Fast die Hälfte der Gelben Tonne landet im Müllofen

Fleißig trennen die Deutschen den Müll. Doch viel Plastik wandert dann doch in den Verbrennungsofen.
Fleißig trennen die Deutschen den Müll. Doch viel Plastik wandert dann doch in den Verbrennungsofen.
Foto: Marijan Murat
Was wir bereits wissen
Fast 45 Prozent der Verpackungsabfälle, die von den Haushalten gesammelt werden, landen in der Verbrennungsanlage und werden nicht wiederverwertet.

Düsseldorf.. Knapp die Hälfte der Verpackungsabfälle aus der gelben Tonne landet in der Verbrennungsanlage und wird nicht wiederverwertet. Diese Quote gab das Bundesumweltministerium am Dienstag auf Anfrage der Oberhausener Grünen-Bundestagsabgeordneten Bärbel Höhn bekannt.

Der sogenannten energetischen Verwertung im Müllofen seien im Jahr 2013 rund 45,6 Prozent der Verpackungen zugeführt worden und 2014 noch immer rund 44,1 Prozent, erklärte das Bundesumweltministerium. „Das System der gelben Tonne funktioniert hinten und vorne nicht“, kritisierte Höhn. Vor allem die Recycling-Quote bei Plastik müsse dringend bundesweit verpflichtend angehoben werden. „Sonst fühlt man sich als Mülltrenner sehr schnell veräppelt, wenn ein großer Teil des Mülls wie bei der grauen Tonne in der Verbrennung landet“, so Höhn.

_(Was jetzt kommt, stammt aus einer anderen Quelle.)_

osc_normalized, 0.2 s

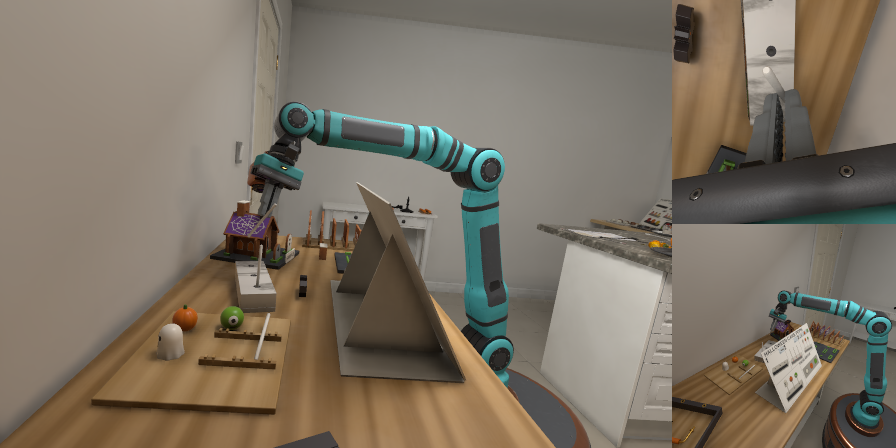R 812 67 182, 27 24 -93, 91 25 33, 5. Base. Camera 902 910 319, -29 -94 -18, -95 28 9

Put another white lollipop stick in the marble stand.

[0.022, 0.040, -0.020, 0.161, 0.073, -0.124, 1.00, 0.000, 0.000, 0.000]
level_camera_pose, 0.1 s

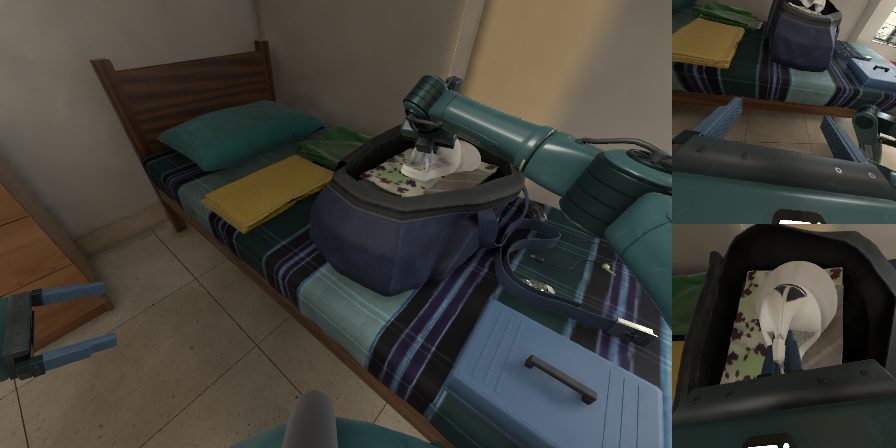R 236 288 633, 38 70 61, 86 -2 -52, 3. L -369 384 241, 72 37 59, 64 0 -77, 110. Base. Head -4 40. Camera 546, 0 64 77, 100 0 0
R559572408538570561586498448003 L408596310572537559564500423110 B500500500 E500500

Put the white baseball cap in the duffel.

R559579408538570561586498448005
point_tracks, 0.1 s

Glas und Papier mit Recycling-Quoten von mehr als 80 Prozent

Auch NRW-Umweltminister Johannes Remmel (Grüne) forderte am Dienstag höhere Recycling-Quoten für Kunststoff-Abfälle. Die Bundesregierung sei gefordert, endlich ein umfassendes integriertes Wertstoffgesetz vorzulegen, mit dem ein nachhaltiges Recycling von Wertstoffen erreicht werden könne, so Remmel gegenüber dieser Redaktion. Die Länder verlangten bislang vergeblich eine umfassendere Wertstoff-Sammlung und -Verwertung in kommunaler Regie. Kritiker befürchten dadurch deutlich steigende Kosten.

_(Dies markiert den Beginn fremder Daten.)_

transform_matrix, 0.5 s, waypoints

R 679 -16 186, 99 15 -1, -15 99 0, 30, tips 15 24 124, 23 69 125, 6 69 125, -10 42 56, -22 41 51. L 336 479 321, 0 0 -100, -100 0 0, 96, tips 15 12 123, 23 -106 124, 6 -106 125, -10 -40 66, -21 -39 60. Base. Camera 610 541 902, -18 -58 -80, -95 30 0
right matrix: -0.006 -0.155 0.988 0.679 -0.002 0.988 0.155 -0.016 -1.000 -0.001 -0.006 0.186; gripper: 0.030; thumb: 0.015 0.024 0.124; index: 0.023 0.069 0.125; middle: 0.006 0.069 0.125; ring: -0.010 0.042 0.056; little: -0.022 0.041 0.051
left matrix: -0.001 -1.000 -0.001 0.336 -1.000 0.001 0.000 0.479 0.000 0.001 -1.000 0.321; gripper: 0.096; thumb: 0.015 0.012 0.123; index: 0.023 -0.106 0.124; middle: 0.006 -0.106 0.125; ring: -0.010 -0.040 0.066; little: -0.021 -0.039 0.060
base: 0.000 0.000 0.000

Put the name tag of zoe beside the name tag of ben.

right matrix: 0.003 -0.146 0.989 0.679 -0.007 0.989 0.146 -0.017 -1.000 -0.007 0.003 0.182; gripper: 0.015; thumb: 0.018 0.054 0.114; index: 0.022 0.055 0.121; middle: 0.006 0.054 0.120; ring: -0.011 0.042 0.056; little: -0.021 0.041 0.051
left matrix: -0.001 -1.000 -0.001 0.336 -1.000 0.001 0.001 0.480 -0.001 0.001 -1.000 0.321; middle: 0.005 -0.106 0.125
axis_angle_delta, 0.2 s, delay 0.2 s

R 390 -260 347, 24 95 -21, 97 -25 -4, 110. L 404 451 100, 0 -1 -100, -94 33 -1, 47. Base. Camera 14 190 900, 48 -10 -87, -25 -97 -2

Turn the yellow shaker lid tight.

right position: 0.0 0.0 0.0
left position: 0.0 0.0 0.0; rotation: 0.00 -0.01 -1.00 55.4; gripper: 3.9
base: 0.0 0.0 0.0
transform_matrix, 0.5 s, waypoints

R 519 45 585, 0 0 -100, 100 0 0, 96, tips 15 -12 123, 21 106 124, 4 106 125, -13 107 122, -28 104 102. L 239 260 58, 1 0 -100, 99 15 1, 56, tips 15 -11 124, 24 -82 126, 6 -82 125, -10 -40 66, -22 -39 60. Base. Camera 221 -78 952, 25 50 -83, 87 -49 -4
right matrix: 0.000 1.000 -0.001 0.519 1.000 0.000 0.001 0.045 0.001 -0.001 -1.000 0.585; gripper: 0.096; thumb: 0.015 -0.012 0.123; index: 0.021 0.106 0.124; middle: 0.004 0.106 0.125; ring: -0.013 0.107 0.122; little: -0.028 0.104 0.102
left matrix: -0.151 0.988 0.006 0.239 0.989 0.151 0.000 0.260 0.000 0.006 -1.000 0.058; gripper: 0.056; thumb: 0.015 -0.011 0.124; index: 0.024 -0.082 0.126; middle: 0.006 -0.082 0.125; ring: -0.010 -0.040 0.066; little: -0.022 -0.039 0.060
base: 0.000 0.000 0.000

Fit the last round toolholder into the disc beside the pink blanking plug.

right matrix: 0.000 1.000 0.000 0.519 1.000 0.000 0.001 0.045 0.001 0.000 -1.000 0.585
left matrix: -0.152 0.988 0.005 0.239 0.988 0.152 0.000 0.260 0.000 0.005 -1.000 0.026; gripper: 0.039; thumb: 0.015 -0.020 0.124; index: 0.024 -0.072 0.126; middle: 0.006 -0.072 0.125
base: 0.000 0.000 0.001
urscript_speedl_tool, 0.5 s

Ressourcen Bislang sieht die Verpackungsverordnung des Bundes bei Kunststoffen, die den Großteil der gelben Tonnen in Deutschland befüllen, nur eine Recycling-Quote von 22,5 Prozent vor. Viele gespülte und gesammelte Joghurtbecher werden also am Ende verfeuert. Angesichts niedriger Verbrennungspreise für Industrieabfälle von rund 100 Euro pro Tonne rechnet sich die weitaus teurere Wiederverwertung von Kunststoffen nicht. Allein in NRW stehen laut Höhn zurzeit 100 Sortieranlagen still, weil die Verbrennungspreise so niedrig seien. Bei den wertvolleren Metalldosen werden deutlich höhere Recycling-Werte erzielt.

Das Bundesumweltministerium plant aktuell ein neues Verpackungsgesetz, das für einen Anstieg der Recycling-Quote bei Kunststoffen auf 55 Prozent ab 2019 sorgen soll.

Bislang werden nur bei Glas und Papier Recycling-Quoten von mehr als 80 Prozent erzielt.